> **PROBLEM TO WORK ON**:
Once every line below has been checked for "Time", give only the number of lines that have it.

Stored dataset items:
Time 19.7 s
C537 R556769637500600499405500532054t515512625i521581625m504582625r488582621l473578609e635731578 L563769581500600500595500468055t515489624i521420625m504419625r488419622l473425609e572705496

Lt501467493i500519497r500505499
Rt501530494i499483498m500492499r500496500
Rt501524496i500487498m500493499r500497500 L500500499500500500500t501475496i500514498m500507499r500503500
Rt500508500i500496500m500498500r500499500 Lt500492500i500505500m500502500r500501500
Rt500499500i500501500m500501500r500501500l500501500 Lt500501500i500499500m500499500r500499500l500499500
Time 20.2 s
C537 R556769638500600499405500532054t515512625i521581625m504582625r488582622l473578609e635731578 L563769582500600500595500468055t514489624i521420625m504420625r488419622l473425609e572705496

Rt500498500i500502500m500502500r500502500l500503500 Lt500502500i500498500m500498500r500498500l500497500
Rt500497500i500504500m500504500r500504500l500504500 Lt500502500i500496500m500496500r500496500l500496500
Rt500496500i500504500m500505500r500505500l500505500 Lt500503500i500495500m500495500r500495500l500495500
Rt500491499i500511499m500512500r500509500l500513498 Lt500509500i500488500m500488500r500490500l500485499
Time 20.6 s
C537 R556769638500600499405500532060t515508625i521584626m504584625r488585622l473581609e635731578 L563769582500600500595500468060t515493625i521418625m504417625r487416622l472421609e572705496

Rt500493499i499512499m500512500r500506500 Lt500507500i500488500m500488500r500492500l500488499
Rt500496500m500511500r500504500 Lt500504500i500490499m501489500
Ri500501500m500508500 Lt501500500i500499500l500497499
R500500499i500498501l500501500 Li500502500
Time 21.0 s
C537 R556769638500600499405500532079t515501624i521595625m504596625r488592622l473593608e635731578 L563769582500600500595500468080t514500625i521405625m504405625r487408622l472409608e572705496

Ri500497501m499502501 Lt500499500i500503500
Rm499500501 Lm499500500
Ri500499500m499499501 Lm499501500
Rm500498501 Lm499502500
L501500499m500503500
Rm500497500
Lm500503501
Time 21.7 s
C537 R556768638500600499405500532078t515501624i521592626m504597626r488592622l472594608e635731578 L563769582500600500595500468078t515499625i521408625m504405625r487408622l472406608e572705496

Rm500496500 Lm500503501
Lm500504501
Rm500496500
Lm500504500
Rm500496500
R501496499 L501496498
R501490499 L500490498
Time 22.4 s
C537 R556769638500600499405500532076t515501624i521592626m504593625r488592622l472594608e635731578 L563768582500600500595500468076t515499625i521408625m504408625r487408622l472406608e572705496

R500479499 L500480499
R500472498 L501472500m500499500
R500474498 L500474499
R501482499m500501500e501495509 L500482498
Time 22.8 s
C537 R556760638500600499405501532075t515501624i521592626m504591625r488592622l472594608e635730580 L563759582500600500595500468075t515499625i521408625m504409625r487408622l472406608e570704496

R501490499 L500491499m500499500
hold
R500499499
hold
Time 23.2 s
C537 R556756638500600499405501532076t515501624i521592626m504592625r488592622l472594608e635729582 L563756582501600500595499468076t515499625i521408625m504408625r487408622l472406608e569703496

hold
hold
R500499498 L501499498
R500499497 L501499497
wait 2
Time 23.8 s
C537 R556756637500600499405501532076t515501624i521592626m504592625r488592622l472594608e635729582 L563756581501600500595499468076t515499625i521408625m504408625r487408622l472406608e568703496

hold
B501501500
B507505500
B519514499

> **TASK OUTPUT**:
9